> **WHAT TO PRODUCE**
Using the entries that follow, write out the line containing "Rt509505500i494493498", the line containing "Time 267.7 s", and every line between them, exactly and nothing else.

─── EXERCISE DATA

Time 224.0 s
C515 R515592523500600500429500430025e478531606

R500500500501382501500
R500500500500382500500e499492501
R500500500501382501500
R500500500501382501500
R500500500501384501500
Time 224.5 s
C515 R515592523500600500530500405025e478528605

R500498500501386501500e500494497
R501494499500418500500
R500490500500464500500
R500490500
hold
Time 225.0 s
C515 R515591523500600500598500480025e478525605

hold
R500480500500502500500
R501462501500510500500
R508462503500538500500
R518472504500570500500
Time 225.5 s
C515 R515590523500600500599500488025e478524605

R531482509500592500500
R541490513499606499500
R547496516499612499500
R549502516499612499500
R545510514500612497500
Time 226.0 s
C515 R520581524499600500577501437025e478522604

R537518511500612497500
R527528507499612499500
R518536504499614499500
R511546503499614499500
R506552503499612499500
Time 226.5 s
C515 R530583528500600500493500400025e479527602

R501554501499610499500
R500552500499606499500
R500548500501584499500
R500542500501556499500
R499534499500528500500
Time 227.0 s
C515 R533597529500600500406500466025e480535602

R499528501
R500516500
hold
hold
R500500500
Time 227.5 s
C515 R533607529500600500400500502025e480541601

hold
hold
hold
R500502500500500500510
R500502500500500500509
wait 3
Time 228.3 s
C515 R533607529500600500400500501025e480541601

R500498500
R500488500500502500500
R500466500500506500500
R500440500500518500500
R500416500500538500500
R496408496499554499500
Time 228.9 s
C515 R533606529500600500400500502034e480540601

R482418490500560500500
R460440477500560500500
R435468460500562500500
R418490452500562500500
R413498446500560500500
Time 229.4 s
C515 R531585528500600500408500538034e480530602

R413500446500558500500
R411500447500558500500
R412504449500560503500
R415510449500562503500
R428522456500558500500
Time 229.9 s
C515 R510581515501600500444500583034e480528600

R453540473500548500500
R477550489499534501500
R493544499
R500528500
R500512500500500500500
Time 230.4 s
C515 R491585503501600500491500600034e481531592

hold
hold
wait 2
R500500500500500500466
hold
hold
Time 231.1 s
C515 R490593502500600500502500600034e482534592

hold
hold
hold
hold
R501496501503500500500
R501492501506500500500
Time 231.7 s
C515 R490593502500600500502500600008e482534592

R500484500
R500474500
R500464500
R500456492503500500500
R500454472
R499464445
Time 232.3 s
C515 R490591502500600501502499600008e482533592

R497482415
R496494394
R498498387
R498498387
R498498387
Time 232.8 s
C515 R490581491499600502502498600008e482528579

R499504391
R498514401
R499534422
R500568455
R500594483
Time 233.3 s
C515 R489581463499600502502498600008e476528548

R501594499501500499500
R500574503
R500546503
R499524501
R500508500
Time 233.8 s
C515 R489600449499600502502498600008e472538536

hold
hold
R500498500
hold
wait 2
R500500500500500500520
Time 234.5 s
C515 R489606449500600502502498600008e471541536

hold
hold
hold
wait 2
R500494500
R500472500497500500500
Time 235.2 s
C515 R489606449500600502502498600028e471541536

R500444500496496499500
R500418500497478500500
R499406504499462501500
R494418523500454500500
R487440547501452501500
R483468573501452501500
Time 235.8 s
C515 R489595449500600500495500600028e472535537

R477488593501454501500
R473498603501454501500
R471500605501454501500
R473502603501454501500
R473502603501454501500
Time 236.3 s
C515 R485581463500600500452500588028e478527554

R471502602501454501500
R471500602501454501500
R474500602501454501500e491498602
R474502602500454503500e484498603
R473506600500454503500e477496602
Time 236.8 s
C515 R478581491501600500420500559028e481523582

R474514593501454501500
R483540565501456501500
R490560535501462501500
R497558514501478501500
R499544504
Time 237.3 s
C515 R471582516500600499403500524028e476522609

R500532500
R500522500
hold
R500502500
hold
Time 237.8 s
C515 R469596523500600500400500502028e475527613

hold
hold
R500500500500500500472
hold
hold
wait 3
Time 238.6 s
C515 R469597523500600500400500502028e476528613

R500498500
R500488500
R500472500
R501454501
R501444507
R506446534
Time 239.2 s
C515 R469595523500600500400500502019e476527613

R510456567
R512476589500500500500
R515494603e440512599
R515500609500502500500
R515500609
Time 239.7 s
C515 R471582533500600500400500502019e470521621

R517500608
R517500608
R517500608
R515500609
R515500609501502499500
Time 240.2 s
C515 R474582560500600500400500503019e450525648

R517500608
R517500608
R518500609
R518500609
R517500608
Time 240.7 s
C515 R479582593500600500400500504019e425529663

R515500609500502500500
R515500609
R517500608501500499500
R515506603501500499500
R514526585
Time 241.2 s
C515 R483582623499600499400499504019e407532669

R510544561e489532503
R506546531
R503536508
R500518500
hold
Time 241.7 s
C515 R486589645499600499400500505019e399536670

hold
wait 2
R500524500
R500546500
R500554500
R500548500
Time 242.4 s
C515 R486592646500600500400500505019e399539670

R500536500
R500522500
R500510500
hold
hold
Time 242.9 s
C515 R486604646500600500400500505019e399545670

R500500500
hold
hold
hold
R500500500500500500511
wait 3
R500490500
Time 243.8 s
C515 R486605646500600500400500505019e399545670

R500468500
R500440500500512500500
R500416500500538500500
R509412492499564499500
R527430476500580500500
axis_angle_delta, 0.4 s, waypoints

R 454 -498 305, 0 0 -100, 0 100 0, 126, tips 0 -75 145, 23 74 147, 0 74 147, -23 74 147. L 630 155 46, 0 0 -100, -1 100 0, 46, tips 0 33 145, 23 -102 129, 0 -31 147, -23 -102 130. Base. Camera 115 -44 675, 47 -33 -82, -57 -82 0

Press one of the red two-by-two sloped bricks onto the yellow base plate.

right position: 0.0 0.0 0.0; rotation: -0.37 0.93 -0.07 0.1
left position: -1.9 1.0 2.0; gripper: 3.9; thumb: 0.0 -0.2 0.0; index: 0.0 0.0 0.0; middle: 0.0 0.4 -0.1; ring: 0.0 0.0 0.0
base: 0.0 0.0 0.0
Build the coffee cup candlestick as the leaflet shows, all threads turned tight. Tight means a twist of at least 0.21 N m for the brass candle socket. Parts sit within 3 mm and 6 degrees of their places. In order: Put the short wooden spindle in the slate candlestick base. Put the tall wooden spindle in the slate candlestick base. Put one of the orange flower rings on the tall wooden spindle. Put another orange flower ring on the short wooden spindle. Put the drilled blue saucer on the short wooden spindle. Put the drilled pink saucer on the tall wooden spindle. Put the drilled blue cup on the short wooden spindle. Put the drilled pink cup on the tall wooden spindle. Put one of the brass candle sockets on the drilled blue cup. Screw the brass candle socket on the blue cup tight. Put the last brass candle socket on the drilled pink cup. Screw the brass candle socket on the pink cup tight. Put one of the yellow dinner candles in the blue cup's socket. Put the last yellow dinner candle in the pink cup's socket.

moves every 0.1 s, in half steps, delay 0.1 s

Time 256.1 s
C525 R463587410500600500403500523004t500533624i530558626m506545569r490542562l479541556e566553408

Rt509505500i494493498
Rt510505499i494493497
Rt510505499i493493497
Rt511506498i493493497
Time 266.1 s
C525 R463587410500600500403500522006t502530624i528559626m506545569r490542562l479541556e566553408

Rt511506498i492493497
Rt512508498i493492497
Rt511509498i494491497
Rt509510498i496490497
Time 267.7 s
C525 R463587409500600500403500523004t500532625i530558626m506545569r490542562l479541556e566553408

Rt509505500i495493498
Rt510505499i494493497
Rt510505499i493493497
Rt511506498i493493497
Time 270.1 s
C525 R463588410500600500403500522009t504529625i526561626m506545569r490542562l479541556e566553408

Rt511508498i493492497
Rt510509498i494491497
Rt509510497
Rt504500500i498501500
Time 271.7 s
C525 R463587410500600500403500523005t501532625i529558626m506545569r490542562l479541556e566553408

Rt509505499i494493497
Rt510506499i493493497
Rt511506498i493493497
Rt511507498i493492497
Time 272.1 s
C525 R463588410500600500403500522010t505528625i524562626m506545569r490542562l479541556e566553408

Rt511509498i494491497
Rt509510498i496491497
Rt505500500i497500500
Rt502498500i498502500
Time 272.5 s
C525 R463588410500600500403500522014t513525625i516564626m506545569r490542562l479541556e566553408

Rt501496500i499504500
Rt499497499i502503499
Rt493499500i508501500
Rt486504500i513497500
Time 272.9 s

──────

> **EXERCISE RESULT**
Rt509505500i494493498
Rt510505499i494493497
Rt510505499i493493497
Rt511506498i493493497
Time 266.1 s
C525 R463587410500600500403500522006t502530624i528559626m506545569r490542562l479541556e566553408

Rt511506498i492493497
Rt512508498i493492497
Rt511509498i494491497
Rt509510498i496490497
Time 267.7 s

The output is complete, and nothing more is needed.